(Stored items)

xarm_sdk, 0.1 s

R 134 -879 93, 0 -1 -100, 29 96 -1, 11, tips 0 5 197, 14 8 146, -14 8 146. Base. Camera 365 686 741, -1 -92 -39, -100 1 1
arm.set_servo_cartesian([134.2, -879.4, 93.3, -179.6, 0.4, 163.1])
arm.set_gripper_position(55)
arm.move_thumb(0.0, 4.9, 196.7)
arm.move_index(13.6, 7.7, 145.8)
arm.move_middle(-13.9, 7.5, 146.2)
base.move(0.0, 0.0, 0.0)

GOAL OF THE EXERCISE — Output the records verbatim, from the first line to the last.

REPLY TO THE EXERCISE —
xarm_sdk, 0.1 s

R 134 -879 93, 0 -1 -100, 29 96 -1, 11, tips 0 5 197, 14 8 146, -14 8 146. Base. Camera 365 686 741, -1 -92 -39, -100 1 1
arm.set_servo_cartesian([134.2, -879.4, 93.3, -179.6, 0.4, 163.1])
arm.set_gripper_position(55)
arm.move_thumb(0.0, 4.9, 196.7)
arm.move_index(13.6, 7.7, 145.8)
arm.move_middle(-13.9, 7.5, 146.2)
base.move(0.0, 0.0, 0.0)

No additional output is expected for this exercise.